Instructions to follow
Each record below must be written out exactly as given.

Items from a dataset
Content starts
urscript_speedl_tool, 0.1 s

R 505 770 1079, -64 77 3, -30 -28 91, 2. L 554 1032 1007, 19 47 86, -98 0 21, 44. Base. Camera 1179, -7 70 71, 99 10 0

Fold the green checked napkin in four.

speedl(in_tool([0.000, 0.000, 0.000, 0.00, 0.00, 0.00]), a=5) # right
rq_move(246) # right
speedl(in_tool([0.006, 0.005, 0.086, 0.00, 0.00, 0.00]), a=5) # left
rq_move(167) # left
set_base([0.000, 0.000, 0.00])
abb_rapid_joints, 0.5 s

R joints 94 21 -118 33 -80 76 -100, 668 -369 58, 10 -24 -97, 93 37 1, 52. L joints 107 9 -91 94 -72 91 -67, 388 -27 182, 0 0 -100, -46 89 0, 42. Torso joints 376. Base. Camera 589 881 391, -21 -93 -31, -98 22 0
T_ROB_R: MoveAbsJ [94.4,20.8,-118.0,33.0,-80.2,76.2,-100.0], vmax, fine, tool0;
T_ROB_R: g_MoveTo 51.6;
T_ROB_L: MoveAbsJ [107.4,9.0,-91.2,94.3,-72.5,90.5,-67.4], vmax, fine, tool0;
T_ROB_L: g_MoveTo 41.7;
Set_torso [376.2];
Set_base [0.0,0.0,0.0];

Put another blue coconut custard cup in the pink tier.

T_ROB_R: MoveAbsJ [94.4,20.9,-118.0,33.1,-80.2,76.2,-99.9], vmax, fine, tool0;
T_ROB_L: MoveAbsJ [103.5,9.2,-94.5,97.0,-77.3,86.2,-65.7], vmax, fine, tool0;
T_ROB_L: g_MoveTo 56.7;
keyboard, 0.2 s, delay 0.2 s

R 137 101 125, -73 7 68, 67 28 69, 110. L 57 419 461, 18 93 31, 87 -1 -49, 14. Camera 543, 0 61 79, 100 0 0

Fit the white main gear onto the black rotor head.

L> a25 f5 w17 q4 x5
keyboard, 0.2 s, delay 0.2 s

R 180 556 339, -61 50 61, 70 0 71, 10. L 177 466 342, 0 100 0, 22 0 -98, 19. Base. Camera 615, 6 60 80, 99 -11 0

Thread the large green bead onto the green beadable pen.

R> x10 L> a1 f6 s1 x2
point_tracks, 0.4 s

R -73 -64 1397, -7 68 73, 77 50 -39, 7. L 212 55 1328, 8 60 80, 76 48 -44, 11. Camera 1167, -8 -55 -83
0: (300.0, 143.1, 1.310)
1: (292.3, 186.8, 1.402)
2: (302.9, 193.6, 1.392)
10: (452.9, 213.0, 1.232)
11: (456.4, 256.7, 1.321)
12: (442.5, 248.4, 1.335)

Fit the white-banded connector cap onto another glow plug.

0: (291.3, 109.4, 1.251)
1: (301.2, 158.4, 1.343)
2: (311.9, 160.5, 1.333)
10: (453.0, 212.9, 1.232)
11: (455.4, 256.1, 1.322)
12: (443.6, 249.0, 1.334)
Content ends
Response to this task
urscript_speedl_tool, 0.1 s

R 505 770 1079, -64 77 3, -30 -28 91, 2. L 554 1032 1007, 19 47 86, -98 0 21, 44. Base. Camera 1179, -7 70 71, 99 10 0

Fold the green checked napkin in four.

speedl(in_tool([0.000, 0.000, 0.000, 0.00, 0.00, 0.00]), a=5) # right
rq_move(246) # right
speedl(in_tool([0.006, 0.005, 0.086, 0.00, 0.00, 0.00]), a=5) # left
rq_move(167) # left
set_base([0.000, 0.000, 0.00])
abb_rapid_joints, 0.5 s

R joints 94 21 -118 33 -80 76 -100, 668 -369 58, 10 -24 -97, 93 37 1, 52. L joints 107 9 -91 94 -72 91 -67, 388 -27 182, 0 0 -100, -46 89 0, 42. Torso joints 376. Base. Camera 589 881 391, -21 -93 -31, -98 22 0
T_ROB_R: MoveAbsJ [94.4,20.8,-118.0,33.0,-80.2,76.2,-100.0], vmax, fine, tool0;
T_ROB_R: g_MoveTo 51.6;
T_ROB_L: MoveAbsJ [107.4,9.0,-91.2,94.3,-72.5,90.5,-67.4], vmax, fine, tool0;
T_ROB_L: g_MoveTo 41.7;
Set_torso [376.2];
Set_base [0.0,0.0,0.0];

Put another blue coconut custard cup in the pink tier.

T_ROB_R: MoveAbsJ [94.4,20.9,-118.0,33.1,-80.2,76.2,-99.9], vmax, fine, tool0;
T_ROB_L: MoveAbsJ [103.5,9.2,-94.5,97.0,-77.3,86.2,-65.7], vmax, fine, tool0;
T_ROB_L: g_MoveTo 56.7;
keyboard, 0.2 s, delay 0.2 s

R 137 101 125, -73 7 68, 67 28 69, 110. L 57 419 461, 18 93 31, 87 -1 -49, 14. Camera 543, 0 61 79, 100 0 0

Fit the white main gear onto the black rotor head.

L> a25 f5 w17 q4 x5
keyboard, 0.2 s, delay 0.2 s

R 180 556 339, -61 50 61, 70 0 71, 10. L 177 466 342, 0 100 0, 22 0 -98, 19. Base. Camera 615, 6 60 80, 99 -11 0

Thread the large green bead onto the green beadable pen.

R> x10 L> a1 f6 s1 x2
point_tracks, 0.4 s

R -73 -64 1397, -7 68 73, 77 50 -39, 7. L 212 55 1328, 8 60 80, 76 48 -44, 11. Camera 1167, -8 -55 -83
0: (300.0, 143.1, 1.310)
1: (292.3, 186.8, 1.402)
2: (302.9, 193.6, 1.392)
10: (452.9, 213.0, 1.232)
11: (456.4, 256.7, 1.321)
12: (442.5, 248.4, 1.335)

Fit the white-banded connector cap onto another glow plug.

0: (291.3, 109.4, 1.251)
1: (301.2, 158.4, 1.343)
2: (311.9, 160.5, 1.333)
10: (453.0, 212.9, 1.232)
11: (455.4, 256.1, 1.322)
12: (443.6, 249.0, 1.334)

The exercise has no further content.